Can We Simulate Your Future Through Your Microbiome?
Twin Things Podcast #7 – a conversation with Tomasz Kościółek from Sano
Microbiome AI digital twins
What if the microbes living inside us could offer a preview of our future health? This is the starting point for episode #7 of the Twin Things Podcast, in which host Kasia Baliga‑Nicholson talks to Tomasz Kościółek, Research Team Leader of the Structural and Functional Genomics Group at Sano Centre for Computational Medicine.
If you’re curious how tiny organisms and big data come together in computational medicine, follow the link and watch the full discussion.
nstead of treating the microbiome as just a “background detail”, the conversation looks at it as a dynamic layer of the human body – one that continuously interacts with our diet, environment, and physiology.
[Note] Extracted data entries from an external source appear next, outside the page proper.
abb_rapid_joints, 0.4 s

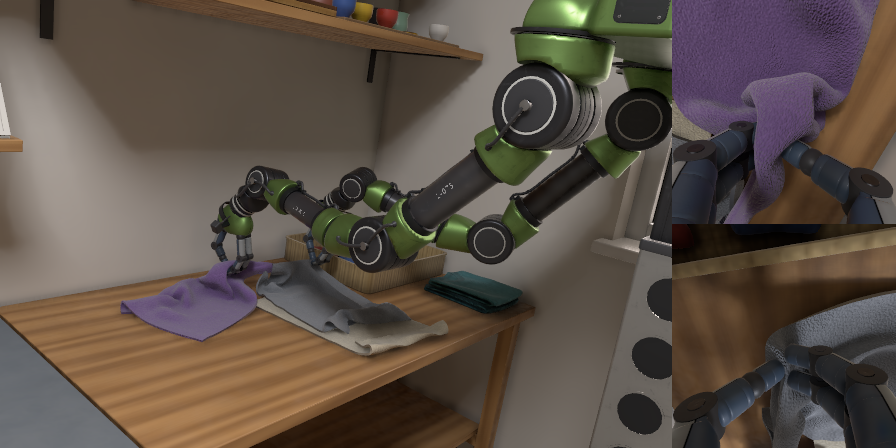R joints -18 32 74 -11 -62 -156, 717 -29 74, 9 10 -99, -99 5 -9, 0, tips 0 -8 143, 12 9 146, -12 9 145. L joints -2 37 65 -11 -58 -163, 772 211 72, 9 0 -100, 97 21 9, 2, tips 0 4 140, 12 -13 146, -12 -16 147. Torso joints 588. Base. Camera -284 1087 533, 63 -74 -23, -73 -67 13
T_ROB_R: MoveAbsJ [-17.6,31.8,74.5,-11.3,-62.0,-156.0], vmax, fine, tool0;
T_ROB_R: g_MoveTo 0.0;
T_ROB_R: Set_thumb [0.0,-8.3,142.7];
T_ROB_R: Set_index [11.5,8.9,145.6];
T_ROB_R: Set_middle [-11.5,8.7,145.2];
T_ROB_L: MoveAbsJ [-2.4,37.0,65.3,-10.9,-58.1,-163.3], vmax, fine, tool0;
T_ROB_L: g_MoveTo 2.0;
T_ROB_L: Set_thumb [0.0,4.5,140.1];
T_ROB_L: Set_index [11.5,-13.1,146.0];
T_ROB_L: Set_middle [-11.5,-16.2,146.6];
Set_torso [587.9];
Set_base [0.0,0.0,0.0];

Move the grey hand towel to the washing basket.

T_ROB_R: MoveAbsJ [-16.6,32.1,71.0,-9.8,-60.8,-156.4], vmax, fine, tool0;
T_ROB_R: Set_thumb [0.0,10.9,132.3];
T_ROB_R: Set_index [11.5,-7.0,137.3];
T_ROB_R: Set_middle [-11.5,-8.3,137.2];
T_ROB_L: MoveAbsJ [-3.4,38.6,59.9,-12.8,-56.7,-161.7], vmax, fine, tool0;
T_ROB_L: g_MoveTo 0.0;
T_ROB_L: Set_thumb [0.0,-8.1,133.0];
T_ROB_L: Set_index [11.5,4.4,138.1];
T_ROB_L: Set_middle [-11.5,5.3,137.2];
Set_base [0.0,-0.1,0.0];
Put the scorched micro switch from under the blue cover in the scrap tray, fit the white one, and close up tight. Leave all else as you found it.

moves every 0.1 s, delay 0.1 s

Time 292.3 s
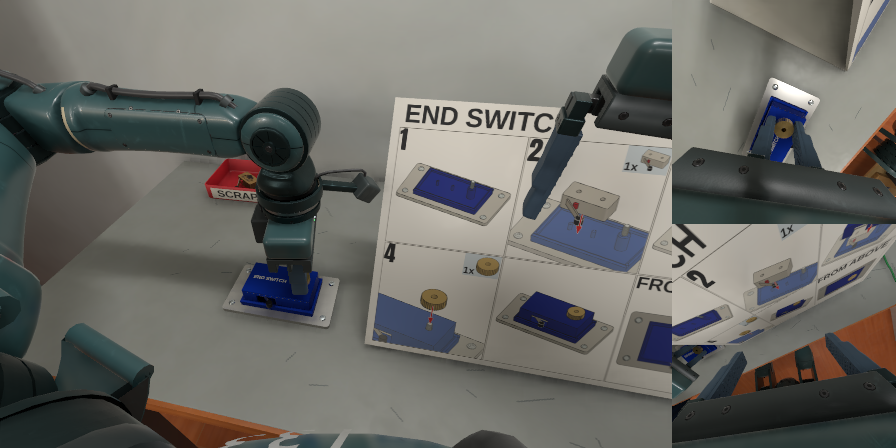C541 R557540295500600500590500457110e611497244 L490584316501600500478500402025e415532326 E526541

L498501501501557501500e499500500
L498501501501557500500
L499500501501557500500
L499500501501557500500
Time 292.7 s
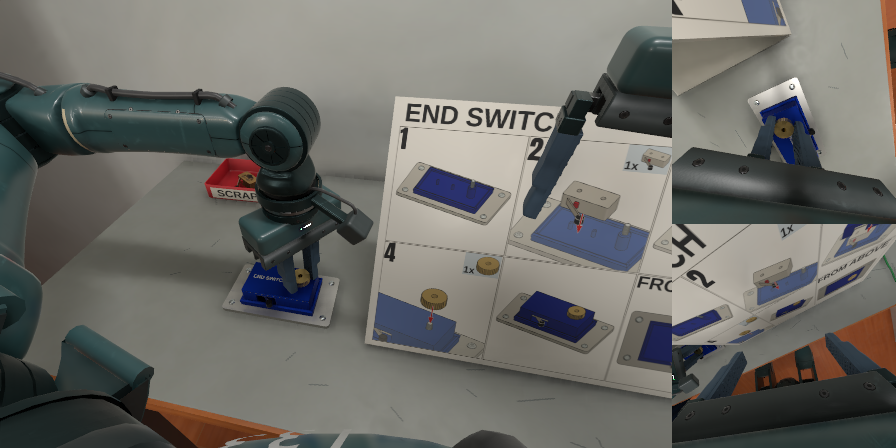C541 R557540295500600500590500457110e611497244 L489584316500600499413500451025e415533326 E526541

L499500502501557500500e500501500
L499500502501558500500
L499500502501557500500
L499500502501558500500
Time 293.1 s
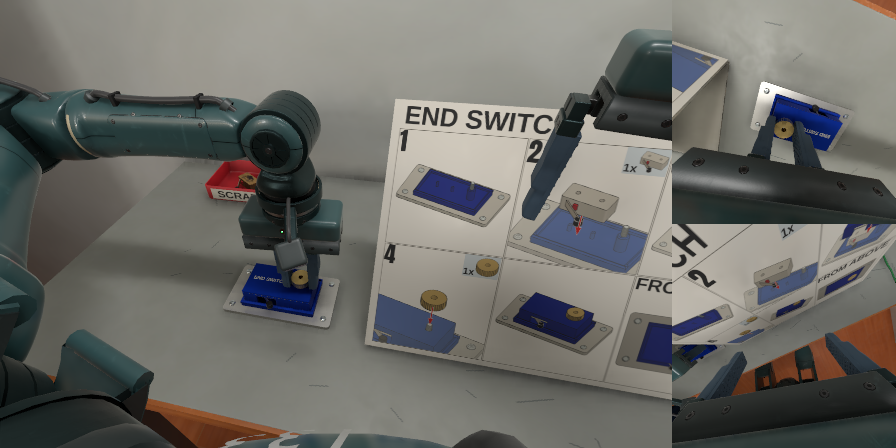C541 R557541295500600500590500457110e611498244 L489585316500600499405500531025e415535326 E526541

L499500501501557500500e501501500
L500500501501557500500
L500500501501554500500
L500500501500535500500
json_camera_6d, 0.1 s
Tomasz explains how computational biology and AI are changing the way researchers work with microbiome data: from studying individual bacterial strains to analysing complex networks of interactions and their potential links to health and disease.
Across the episode, Kasia and Tomasz move between concrete laboratory questions and broader ideas about modelling the human body. This podcast episode on microbiomes, AI and microbiome AI digital twins also touches on gut bacteria and protein structures, tools such as AlphaFold, the role of data standards, as well as citizen science initiatives that invite non‑experts into microbiome research. The notion of “digital twins” – virtual models of a person that can be updated with real data over time – appears as one of the ways in which future healthcare might integrate microbiome information into personalised decision‑making.
Why microbiome AI digital twins matter for future health
Rather than promising simple answers, the discussion highlights both the opportunities and the limitations of trying to “simulate” possible health trajectories. It offers a clear, accessible entry point into current microbiome science, while showing how computational tools and AI can help connect microscopic organisms with questions about prevention, diagnosis, and long‑term wellbeing.